Con le due dosi più piccole, le concentrazioni del farmaco persistevano al di sopra del livello target per non più di due settimane, che diventavano di uno o due mesi con la dose più alta. «In questo modo non si crea il problema di una lunga persistenza come nel caso di cabotegravir iniettabile, che potrebbe presentare una potenziale resistenza in caso di esposizione all’Hiv nel periodo in cui i livelli di farmaco sono molto bassi» ha commentato l’autore principale dello studio Randolph Matthews di MSD, la compagnia che sta sviluppando la formulazione. «Infatti l’emivita osservata non era più lunga di quella di tenofovir intracellulare, una volta raggiunto lo stato stazionario nelle cellule».

Gli effetti collaterali, quasi tutti di entità lieve, si sono verificati in due terzi dei volontari trattati con islatravir e in metà di quelli con impianto placebo. Tra i più frequenti arrossamento, dolore o prurito nel sito dell’impianto e indurimento del tessuto circostante.
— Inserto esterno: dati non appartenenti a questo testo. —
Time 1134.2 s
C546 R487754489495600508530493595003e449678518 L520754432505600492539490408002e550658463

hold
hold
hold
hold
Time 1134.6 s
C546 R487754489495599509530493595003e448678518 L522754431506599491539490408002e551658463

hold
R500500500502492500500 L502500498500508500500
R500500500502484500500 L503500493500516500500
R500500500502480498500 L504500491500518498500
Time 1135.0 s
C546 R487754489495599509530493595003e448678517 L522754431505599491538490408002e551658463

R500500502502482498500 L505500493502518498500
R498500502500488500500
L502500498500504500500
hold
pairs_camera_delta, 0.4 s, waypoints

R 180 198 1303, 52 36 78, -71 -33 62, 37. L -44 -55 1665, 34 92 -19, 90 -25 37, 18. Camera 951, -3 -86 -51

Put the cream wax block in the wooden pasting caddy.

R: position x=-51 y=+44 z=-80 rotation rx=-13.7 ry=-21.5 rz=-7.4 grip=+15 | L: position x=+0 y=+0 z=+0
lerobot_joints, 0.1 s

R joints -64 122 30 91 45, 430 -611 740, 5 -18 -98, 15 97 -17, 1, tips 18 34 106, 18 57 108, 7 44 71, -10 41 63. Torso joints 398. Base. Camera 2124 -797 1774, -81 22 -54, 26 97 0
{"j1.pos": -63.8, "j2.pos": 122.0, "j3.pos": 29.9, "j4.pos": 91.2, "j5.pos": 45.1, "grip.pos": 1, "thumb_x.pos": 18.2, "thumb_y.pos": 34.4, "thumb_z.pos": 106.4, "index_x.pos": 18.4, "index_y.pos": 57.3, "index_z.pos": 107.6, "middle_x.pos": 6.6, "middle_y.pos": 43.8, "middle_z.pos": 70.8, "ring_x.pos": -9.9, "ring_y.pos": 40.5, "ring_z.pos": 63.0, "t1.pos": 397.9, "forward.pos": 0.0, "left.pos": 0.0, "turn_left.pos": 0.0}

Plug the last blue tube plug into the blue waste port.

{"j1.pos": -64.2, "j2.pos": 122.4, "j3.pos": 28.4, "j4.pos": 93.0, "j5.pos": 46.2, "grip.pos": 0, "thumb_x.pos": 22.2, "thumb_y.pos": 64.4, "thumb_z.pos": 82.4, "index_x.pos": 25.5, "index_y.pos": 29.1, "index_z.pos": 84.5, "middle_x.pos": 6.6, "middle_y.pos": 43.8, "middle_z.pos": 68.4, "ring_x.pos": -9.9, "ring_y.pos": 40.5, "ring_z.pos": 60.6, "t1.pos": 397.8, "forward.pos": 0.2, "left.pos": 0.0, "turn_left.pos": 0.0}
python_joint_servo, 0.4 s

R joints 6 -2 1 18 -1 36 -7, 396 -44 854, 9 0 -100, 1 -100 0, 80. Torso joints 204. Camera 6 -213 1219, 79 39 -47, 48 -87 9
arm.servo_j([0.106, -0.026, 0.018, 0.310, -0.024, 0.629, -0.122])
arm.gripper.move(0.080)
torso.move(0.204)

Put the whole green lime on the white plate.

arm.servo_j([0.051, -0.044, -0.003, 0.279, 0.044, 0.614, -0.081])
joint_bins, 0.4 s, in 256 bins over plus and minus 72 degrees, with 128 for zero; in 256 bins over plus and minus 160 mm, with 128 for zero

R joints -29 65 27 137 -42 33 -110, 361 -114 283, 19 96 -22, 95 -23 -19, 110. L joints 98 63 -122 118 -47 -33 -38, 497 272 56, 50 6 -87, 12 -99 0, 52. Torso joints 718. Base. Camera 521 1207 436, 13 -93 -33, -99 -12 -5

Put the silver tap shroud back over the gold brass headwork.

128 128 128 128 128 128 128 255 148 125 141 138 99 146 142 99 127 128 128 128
Ci sono stati tre casi di reazioni avverse classificate come moderate, due relative all’arrossamento e uno al prurito, nessun effetto collaterale grave o che ha portato all’interruzione del trattamento.

Prossime tappe dello sviluppo clinico
Islatravir è un nucleoside reverse transcriptase translocation inhibitor (NRTTI) in sviluppo per il trattamento dell’infezione da Hiv-1 in combinazione con altri farmaci antiretrovirali, oltre che in valutazione come terapia giornaliera nel programma clinico ILLUMINATE. Diverse formulazioni sono in studio come monoterapia per la PrEP.

I tre mesi di durata dello studio non sono sufficienti a determinare con certezza quali saranno i livelli del farmaco nella vita reale dopo che l’impianto è rimasto nell’organismo per un anno, ma le proiezioni dei risultati prevedono un il livello medio di islatravir ancora 3-4 volte superiore a 0,05 pmoli/106 cellule. Si stima che sia oltre il 20% superiore in tutti i soggetti esposti, tranne un 2,5%. Si tratta comunque di modelli statistici, motivo per cui serve uno studio di fase II per valutare se i livelli nella vita reale saranno in linea con le previsioni.

Bibliografia

Matthews R et al. Next-generation islatravir implants projected to provide yearly HIV prophylaxis. Conference on Retroviruses and Opportunistic Infections, abstract 88, 2021.

Patel M et al. Islatravir PK thresholds & dose selection for monthly oral HIV-1 PrEP. Conference on Retroviruses and Opportunistic Infections, abstract 87, 2021.